Conformations of MGL fragments analyzed by circular dichroism. Circular dichroism spectra for the entire extracellular fragment of MGL and for the CRD and extended CRD fragments were normalized on a molar basis so that difference spectra corresponding to the neck could be obtained by subtraction. (A) Calculation of difference spectrum corresponding to the entire neck domain. (B) Calculation of difference spectrum corresponding to portion of the neck adjacent to the CRD. (C) Circular dichroism spectrum of the CRD as a function of Ca²⁺ concentration. (D) Ca²⁺-dependence of circular dichroism of the CRD at 229 nm. Values for the molar ellipticity at 229 nm were fitted to a third-order binding equation using SigmaPlot.

Fig. 4.

Limited proteolysis of the extracellular fragment of MGL. SDS–PAGE of digestions conducted for 30 min at 37°C at increasing concentrations of protease. Gel was stained with Coomassie blue. The bacterially expressed CRD fragment of MGL was run in parallel for comparison in the final lane of the left-hand panel.

Fig. 5.

Stability of MGL fragments analyzed by differential scanning calorimetry. Proteins were extensively dialyzed against 100 mM NaCl, 10 mM HEPES, pH 7.4 and 2.5 mM CaCl₂ for calorimetry. Concentrations of proteins were (A) extracellular fragment of MGL 2.7 mg/mL; (B) extended CRD, 0.7 mg/mL; (C) CRD, 10.0 mg/mL.

Fig. 6.

Stability of MGL fragments analyzed by circular dichroism. (A and B) Folded conformation of the CRD (0.07 mg/mL) was assessed by comparing the molar ellipticity at 229 nm, which reflects the folded conformation of the tryptophan residue adjacent to the Ca²⁺ that forms the sugar-binding site (see Figure 3C and D). (C and D) Folded conformation of the neck domain (0.27 mg/mL) was assessed based on the ellipticity at 222 nm of the extracellular fragment of MGL, which is sensitive to the α-helical conformation that arises dominantly from the neck domain. Proteins were dialyzed extensively against 10 mM Tris-Cl, pH 7.4 and 2.5 mM CaCl₂. Spectra represent averages of 10 scans each, taken after a 2-min stabilization period at each temperature.

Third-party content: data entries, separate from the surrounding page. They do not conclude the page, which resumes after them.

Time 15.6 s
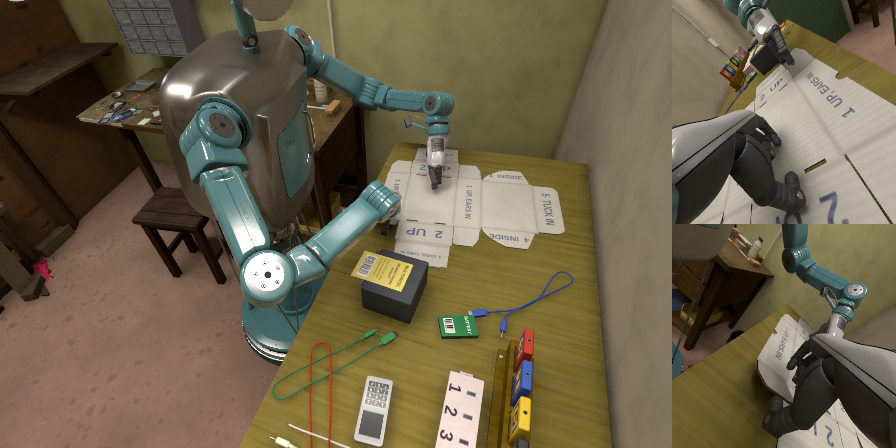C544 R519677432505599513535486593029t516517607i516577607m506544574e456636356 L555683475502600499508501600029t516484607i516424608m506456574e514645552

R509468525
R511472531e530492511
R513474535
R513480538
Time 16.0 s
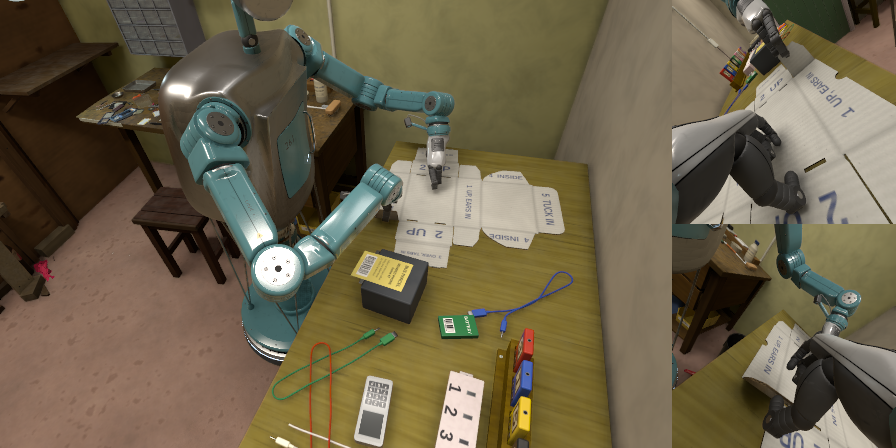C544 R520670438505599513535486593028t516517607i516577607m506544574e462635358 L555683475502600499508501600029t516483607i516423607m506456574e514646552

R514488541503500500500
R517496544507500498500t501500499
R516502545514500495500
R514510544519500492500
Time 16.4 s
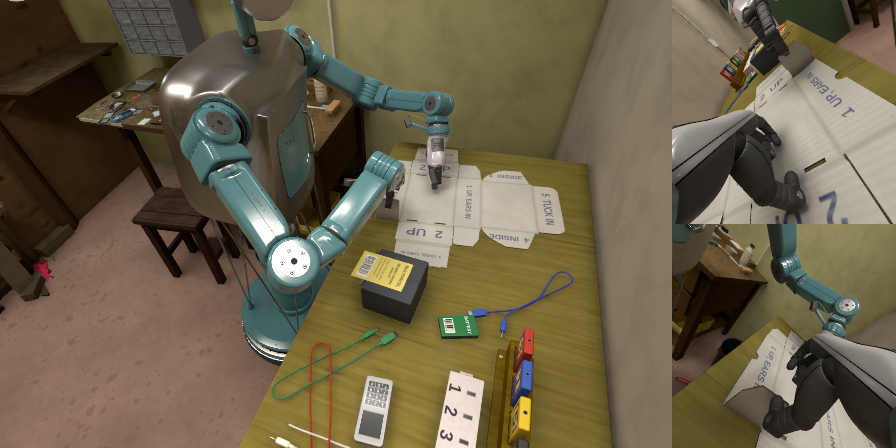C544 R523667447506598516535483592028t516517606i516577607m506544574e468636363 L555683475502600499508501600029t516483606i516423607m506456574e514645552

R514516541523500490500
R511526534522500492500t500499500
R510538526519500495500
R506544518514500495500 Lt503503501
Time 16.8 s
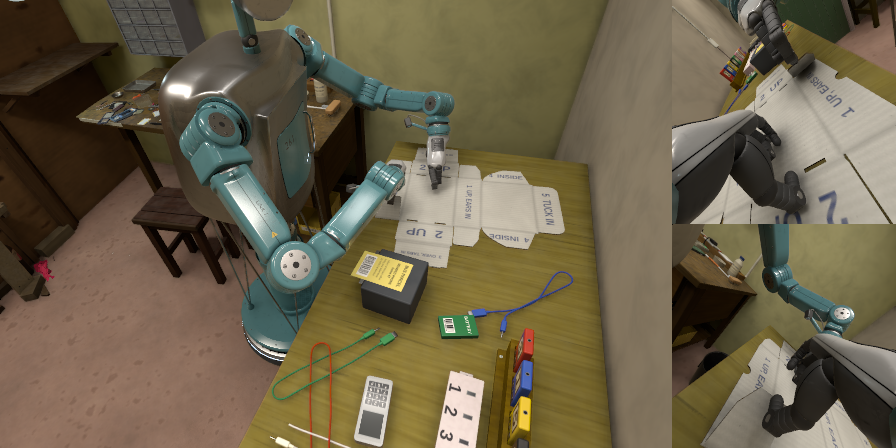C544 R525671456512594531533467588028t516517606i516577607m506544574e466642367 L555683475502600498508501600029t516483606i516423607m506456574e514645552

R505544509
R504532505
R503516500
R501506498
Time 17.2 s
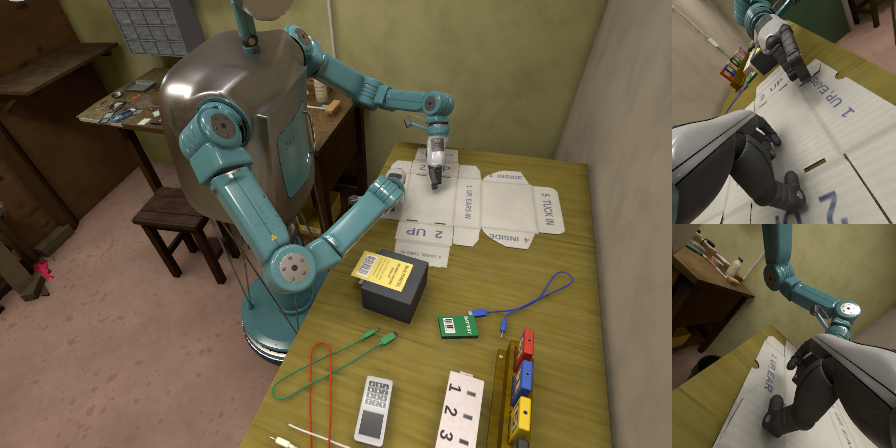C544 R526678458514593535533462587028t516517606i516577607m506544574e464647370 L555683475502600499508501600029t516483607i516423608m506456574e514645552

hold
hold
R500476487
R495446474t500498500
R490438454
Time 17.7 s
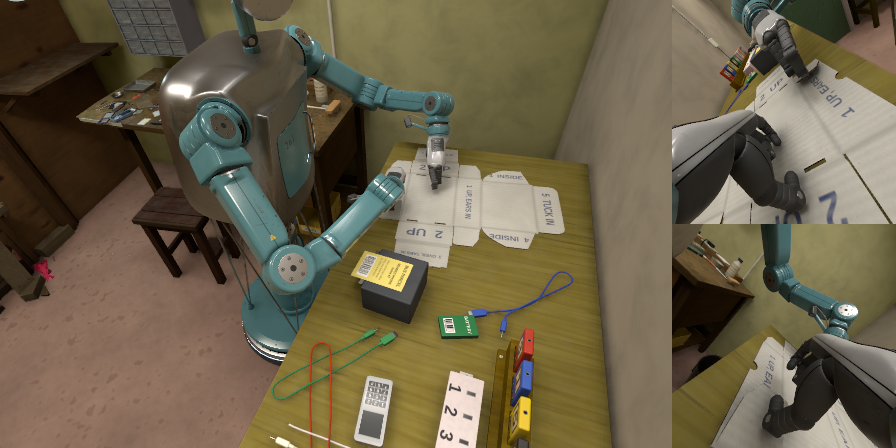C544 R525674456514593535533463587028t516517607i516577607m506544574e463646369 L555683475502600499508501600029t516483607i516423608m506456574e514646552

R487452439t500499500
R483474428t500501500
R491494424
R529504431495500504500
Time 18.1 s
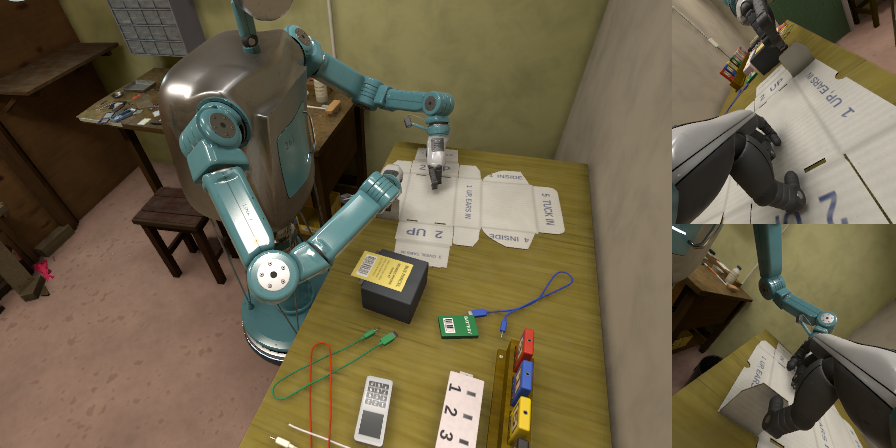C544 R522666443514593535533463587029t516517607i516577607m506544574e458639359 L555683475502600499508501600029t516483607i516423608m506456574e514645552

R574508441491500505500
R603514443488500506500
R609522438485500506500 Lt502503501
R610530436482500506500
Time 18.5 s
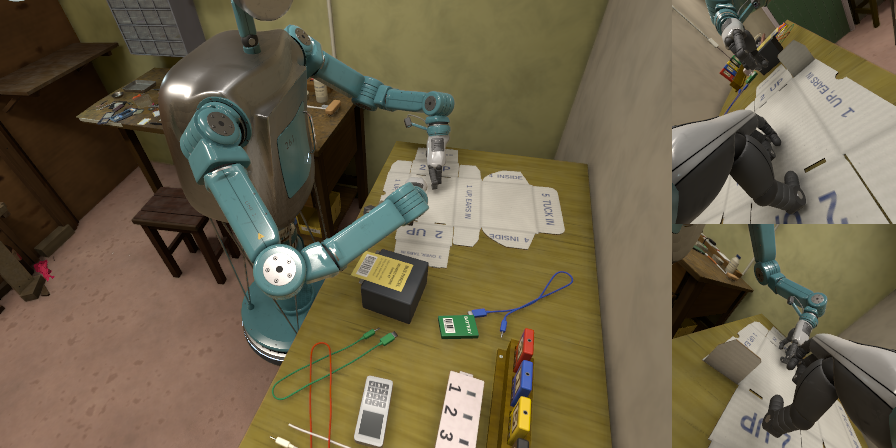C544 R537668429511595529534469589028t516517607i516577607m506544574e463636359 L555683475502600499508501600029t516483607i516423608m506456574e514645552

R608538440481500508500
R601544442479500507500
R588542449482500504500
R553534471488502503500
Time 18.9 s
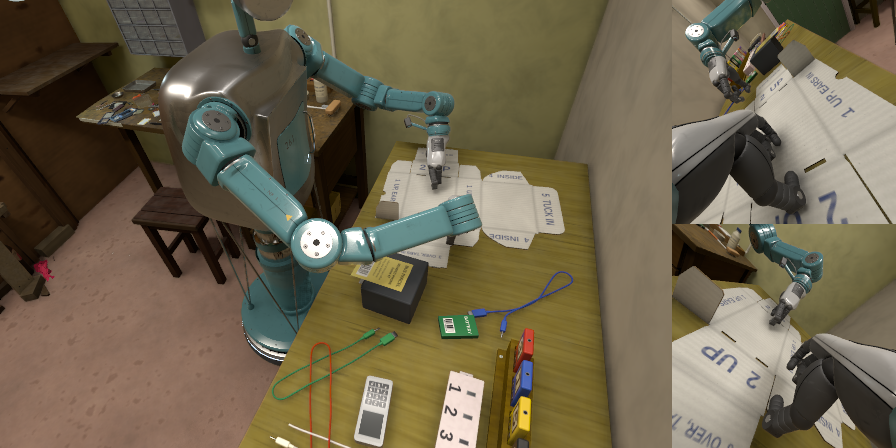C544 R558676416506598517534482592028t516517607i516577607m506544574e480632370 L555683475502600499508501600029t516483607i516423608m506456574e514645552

Data were fitted to first order transitions in order to determine the midpoint of the unfolding transitions.

Fig. 7.

Purification and analysis of the neck domain of MGL. (A) SDS–PAGE (17.5% gel) of neck domain purified on immobilized Ni²⁺ in the presence of urea (lane 1, Coomassie blue; lane 2, detection with antibody to the His₆ tag) and following further purification on immobilized Ni²⁺ in the absence of urea (lane 3, Coomassie blue). (B) Gel-filtration analysis of the neck domain of MGL on a Superdex S75 column. Concentrations of starting samples (100 μL) are indicated. (C) Conformation of the neck domain analyzed by circular dichroism. (D) Stability of the neck domain determined by differential scanning calorimetry. Protein concentration was 0.65 mg/mL.